由于这是一个弱监督学习任务,且 HPA 细胞分割模型能够提供实例掩码,我选择在这里使用多示例学习(MIL)方法。这是合理的,因为图像级别的标签并不精确,且通过讨论可以清楚地了解到,图像中可能存在属于负类但在图像级别标签中未被提及的细胞。
在这里,我使用 Effb4 和 resnest50 作为 CNN 骨干网络。训练设置包括从图像中提取单个细胞,并随机选择 16 个细胞(最大数量,否则重采样以凑齐 16 个)作为图像包使用。目标与图像级别标签相同。这里我使用 16 个细胞只是为了确保我至少有一些对应标签的细胞实例。(在阶段 0,我们无法确定细胞标签)
该方法的魔力在于注意力池化层,它通过根据单个细胞对图像级别标签的贡献提供重要性分数,来对 16 个细胞特征嵌入进行加权。这使我能够训练一个模型,该模型可以通过查看图像级别标签来找到合适的细胞级别标签。
在训练了阶段 0 模型后,我们现在有了一个能够提供细胞级别蛋白分数的模型,可以提交给比赛。与此同时,我们还有一个训练良好的注意力层,可以作为一个模块来对单个细胞进行评分。这可以用作伪标签生成器。我使用这种方法在图像中找到缺失的细胞标签,并将其附加到图像级别标签上。这有助于找到包含负类但未正确标记的图像。这也有助于减少每张图像的细胞数量,因为现在我们对图像上存在的细胞类别更加确定。
我们可以清楚地看到,由于减少了细胞数量,训练时间是如何下降的。
我的最终推理包含 5 个模型,其中使用了 3 个阶段 0 模型和 2 个阶段 1 模型。我确实使用了 4 次 TTA(测试时增强)来使我的模型预测更加稳健。
我很高兴我的这次提交的公开分数和私有分数没有太大变化,Private 0.515,Public 0.514。

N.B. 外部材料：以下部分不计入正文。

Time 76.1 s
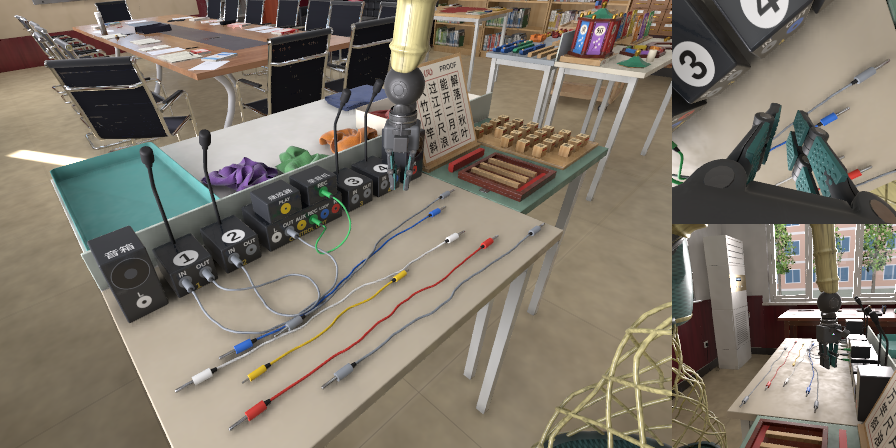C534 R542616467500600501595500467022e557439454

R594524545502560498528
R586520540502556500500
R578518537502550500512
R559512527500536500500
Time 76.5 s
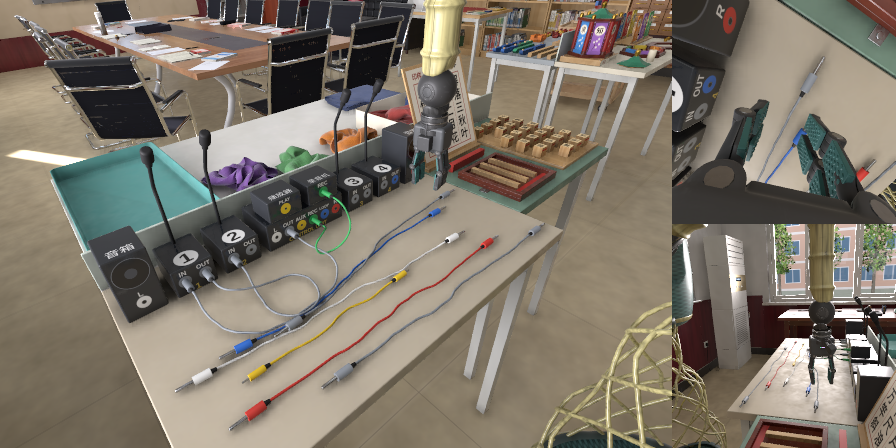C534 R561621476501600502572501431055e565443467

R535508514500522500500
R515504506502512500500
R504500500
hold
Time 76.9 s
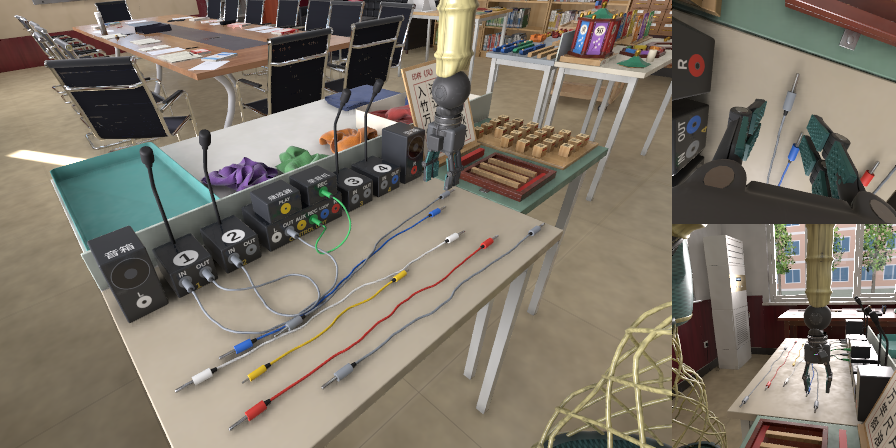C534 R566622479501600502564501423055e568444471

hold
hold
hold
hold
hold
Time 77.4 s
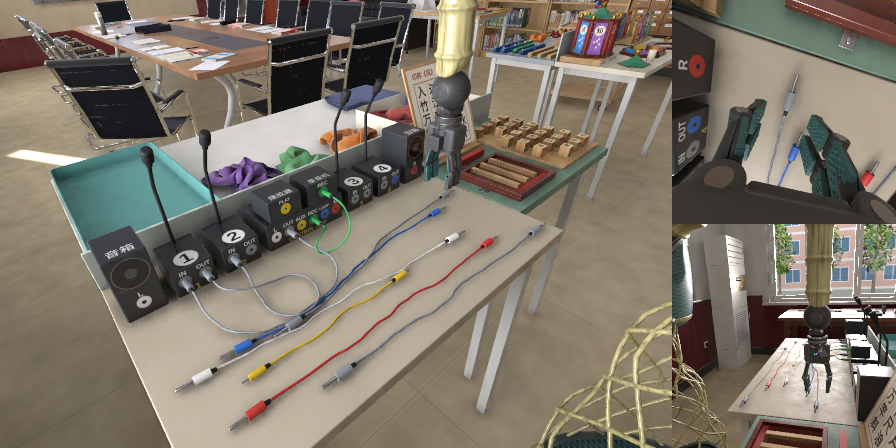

我确实因为 GPU 硬件的变化而遭受了精度下降。我在 Volta 架构的 GPU 上训练了我的模型,而 Kaggle 使用的是 P100 (Pascal)。通过从 Volta GPU 生成提交文件,我在公开数据集上获得了 0.524 的分数。这对我来说是个惊喜。我确实尝试计算 GPU 提交文件之间的差异均值,并用它来修正我的最终提交分数。这确实帮了我一点忙,但我仅仅因为硬件差异就损失了很多分数。
总的来说,我在处理弱监督学习问题方面获得了很好的经验。再次感谢。